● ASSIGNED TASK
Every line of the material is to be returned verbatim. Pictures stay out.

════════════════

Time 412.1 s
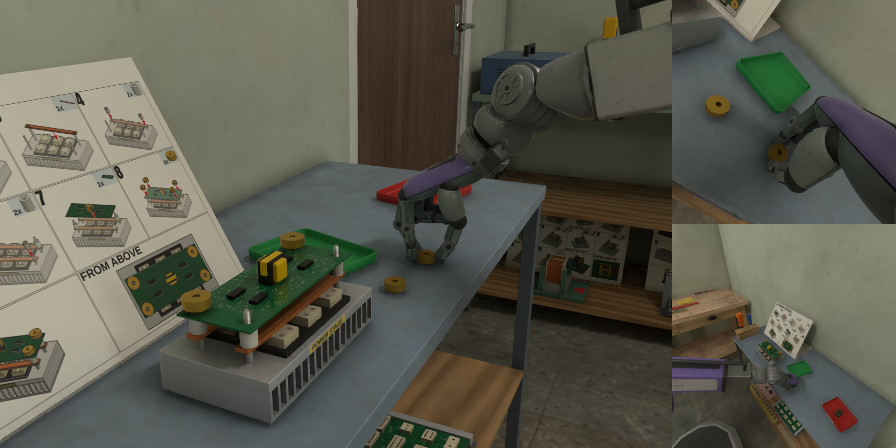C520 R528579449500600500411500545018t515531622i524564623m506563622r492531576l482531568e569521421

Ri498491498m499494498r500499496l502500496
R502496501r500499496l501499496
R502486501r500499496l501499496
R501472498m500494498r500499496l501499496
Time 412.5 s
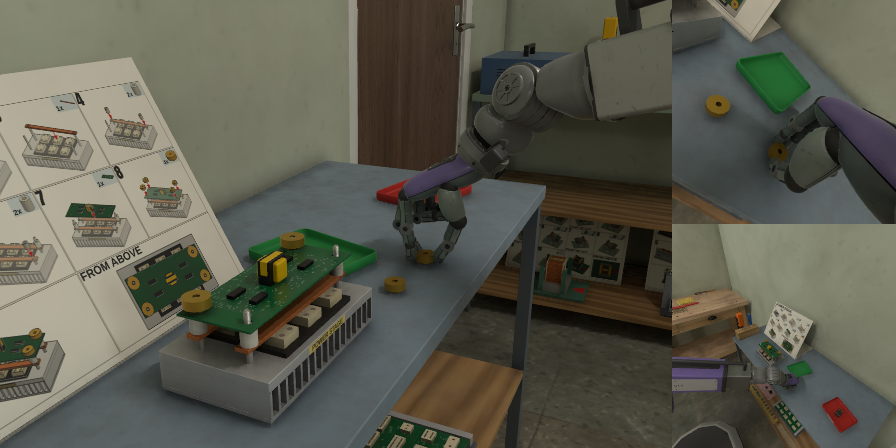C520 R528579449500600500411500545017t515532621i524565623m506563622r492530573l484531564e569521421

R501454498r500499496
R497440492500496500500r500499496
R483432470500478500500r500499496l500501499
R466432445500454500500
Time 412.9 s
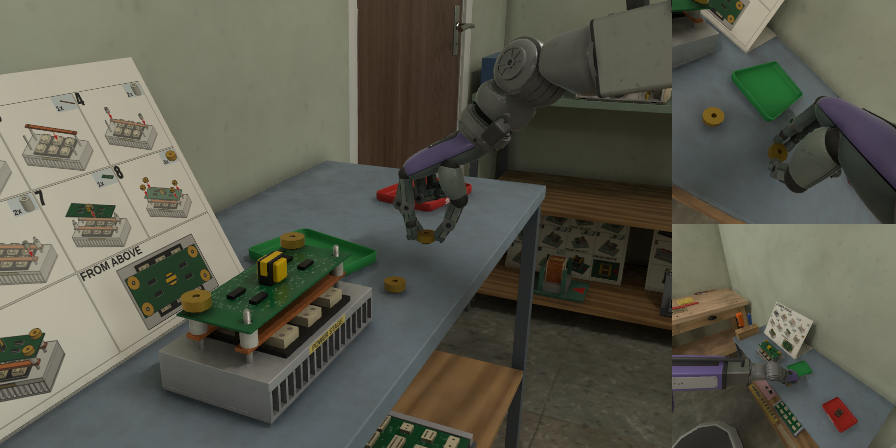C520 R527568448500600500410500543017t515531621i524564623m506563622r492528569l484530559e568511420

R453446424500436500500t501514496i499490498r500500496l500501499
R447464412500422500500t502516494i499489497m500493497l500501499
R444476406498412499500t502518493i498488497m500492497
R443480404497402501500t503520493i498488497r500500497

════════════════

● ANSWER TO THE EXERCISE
Time 412.1 s
C520 R528579449500600500411500545018t515531622i524564623m506563622r492531576l482531568e569521421

Ri498491498m499494498r500499496l502500496
R502496501r500499496l501499496
R502486501r500499496l501499496
R501472498m500494498r500499496l501499496
Time 412.5 s
C520 R528579449500600500411500545017t515532621i524565623m506563622r492530573l484531564e569521421

R501454498r500499496
R497440492500496500500r500499496
R483432470500478500500r500499496l500501499
R466432445500454500500
Time 412.9 s
C520 R527568448500600500410500543017t515531621i524564623m506563622r492528569l484530559e568511420

R453446424500436500500t501514496i499490498r500500496l500501499
R447464412500422500500t502516494i499489497m500493497l500501499
R444476406498412499500t502518493i498488497m500492497
R443480404497402501500t503520493i498488497r500500497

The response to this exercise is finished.